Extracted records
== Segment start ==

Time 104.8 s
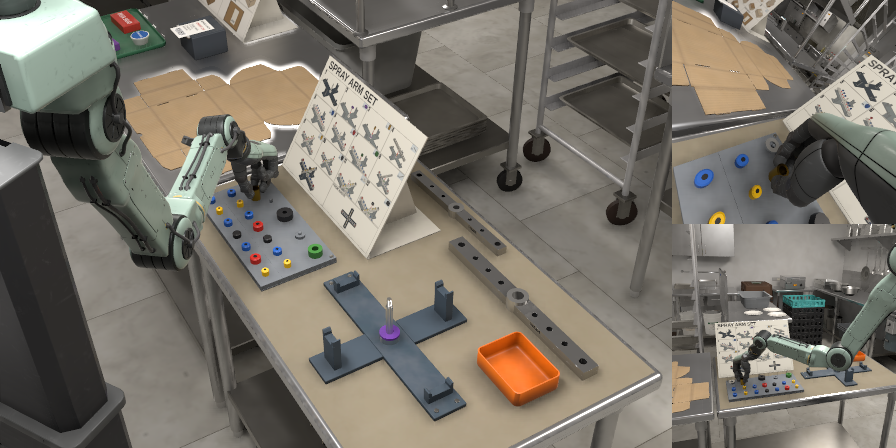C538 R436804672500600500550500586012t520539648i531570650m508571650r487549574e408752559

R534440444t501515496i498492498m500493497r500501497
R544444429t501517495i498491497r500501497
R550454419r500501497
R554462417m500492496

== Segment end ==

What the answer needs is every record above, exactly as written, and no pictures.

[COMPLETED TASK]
Time 104.8 s
C538 R436804672500600500550500586012t520539648i531570650m508571650r487549574e408752559

R534440444t501515496i498492498m500493497r500501497
R544444429t501517495i498491497r500501497
R550454419r500501497
R554462417m500492496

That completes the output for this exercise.